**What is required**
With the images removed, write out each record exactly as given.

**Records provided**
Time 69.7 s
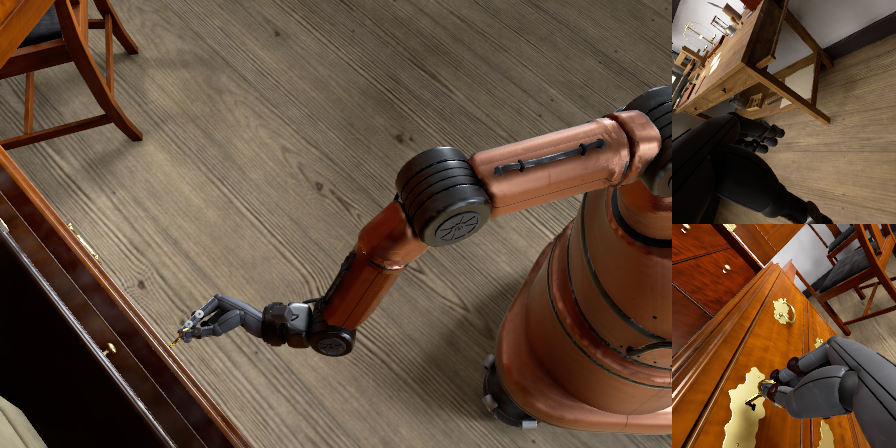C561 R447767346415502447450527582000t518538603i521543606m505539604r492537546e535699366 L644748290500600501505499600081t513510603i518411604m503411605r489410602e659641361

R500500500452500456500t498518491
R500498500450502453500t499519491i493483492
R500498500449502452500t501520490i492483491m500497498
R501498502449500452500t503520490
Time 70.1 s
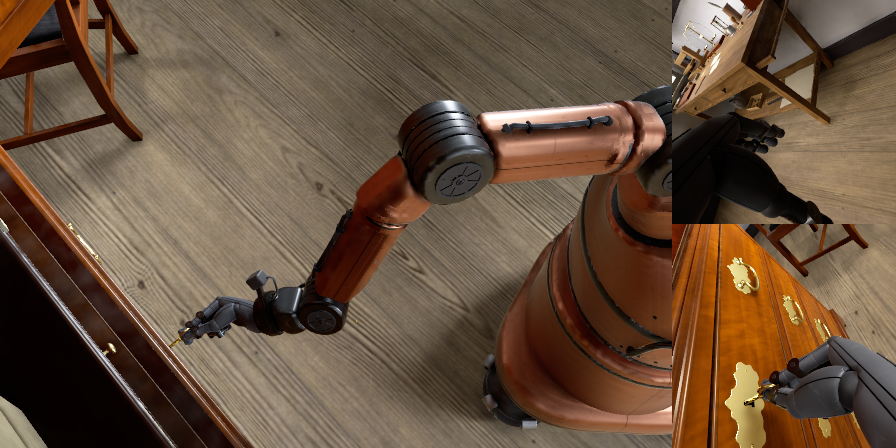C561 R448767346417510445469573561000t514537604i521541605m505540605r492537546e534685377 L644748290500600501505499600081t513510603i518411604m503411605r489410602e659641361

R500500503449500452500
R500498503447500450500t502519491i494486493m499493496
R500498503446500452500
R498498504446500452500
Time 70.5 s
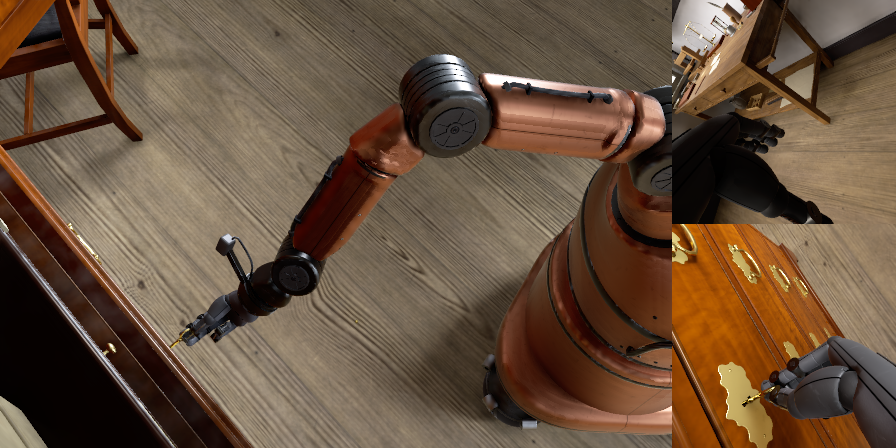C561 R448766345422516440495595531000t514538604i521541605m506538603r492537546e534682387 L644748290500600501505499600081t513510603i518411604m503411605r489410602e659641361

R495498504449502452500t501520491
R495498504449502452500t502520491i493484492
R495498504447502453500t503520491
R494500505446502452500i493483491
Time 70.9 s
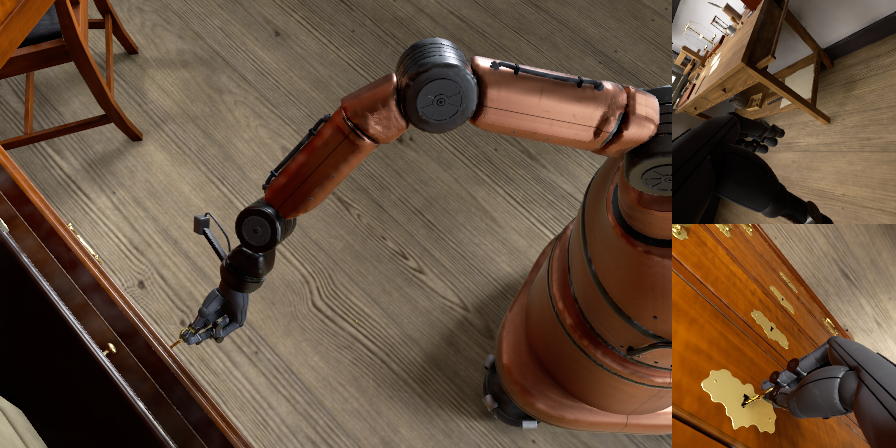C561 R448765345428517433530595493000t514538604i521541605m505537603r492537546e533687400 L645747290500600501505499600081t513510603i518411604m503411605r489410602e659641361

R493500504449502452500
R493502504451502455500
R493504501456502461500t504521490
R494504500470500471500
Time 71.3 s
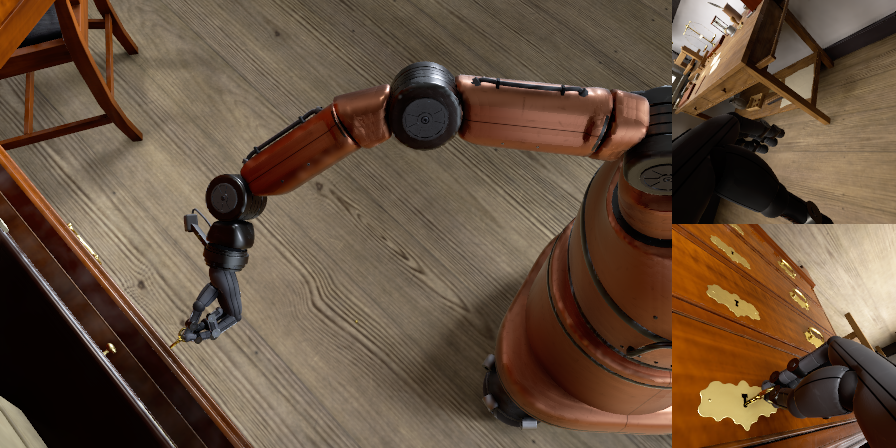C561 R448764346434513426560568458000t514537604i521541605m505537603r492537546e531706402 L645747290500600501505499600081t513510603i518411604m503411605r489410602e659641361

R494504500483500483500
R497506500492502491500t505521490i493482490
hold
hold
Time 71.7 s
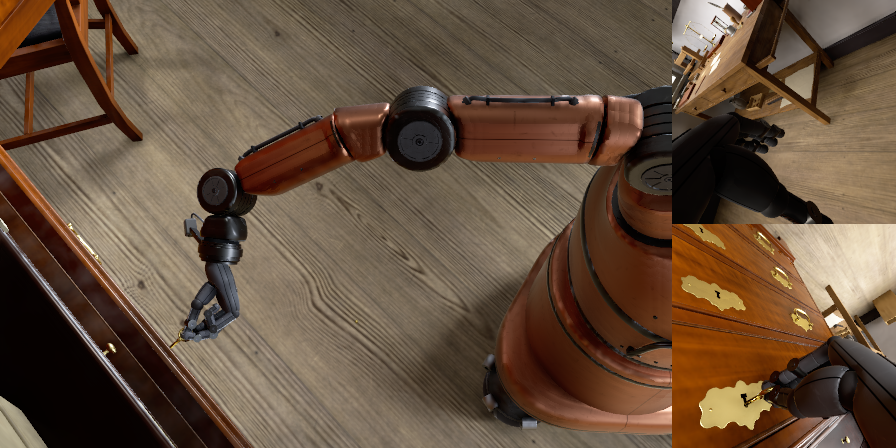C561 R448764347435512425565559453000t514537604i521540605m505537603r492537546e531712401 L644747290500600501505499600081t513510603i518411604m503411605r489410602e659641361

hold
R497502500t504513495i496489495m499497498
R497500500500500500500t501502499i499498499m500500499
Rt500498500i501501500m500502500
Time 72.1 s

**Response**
Time 69.7 s
C561 R447767346415502447450527582000t518538603i521543606m505539604r492537546e535699366 L644748290500600501505499600081t513510603i518411604m503411605r489410602e659641361

R500500500452500456500t498518491
R500498500450502453500t499519491i493483492
R500498500449502452500t501520490i492483491m500497498
R501498502449500452500t503520490
Time 70.1 s
C561 R448767346417510445469573561000t514537604i521541605m505540605r492537546e534685377 L644748290500600501505499600081t513510603i518411604m503411605r489410602e659641361

R500500503449500452500
R500498503447500450500t502519491i494486493m499493496
R500498503446500452500
R498498504446500452500
Time 70.5 s
C561 R448766345422516440495595531000t514538604i521541605m506538603r492537546e534682387 L644748290500600501505499600081t513510603i518411604m503411605r489410602e659641361

R495498504449502452500t501520491
R495498504449502452500t502520491i493484492
R495498504447502453500t503520491
R494500505446502452500i493483491
Time 70.9 s
C561 R448765345428517433530595493000t514538604i521541605m505537603r492537546e533687400 L645747290500600501505499600081t513510603i518411604m503411605r489410602e659641361

R493500504449502452500
R493502504451502455500
R493504501456502461500t504521490
R494504500470500471500
Time 71.3 s
C561 R448764346434513426560568458000t514537604i521541605m505537603r492537546e531706402 L645747290500600501505499600081t513510603i518411604m503411605r489410602e659641361

R494504500483500483500
R497506500492502491500t505521490i493482490
hold
hold
Time 71.7 s
C561 R448764347435512425565559453000t514537604i521540605m505537603r492537546e531712401 L644747290500600501505499600081t513510603i518411604m503411605r489410602e659641361

hold
R497502500t504513495i496489495m499497498
R497500500500500500500t501502499i499498499m500500499
Rt500498500i501501500m500502500
Time 72.1 s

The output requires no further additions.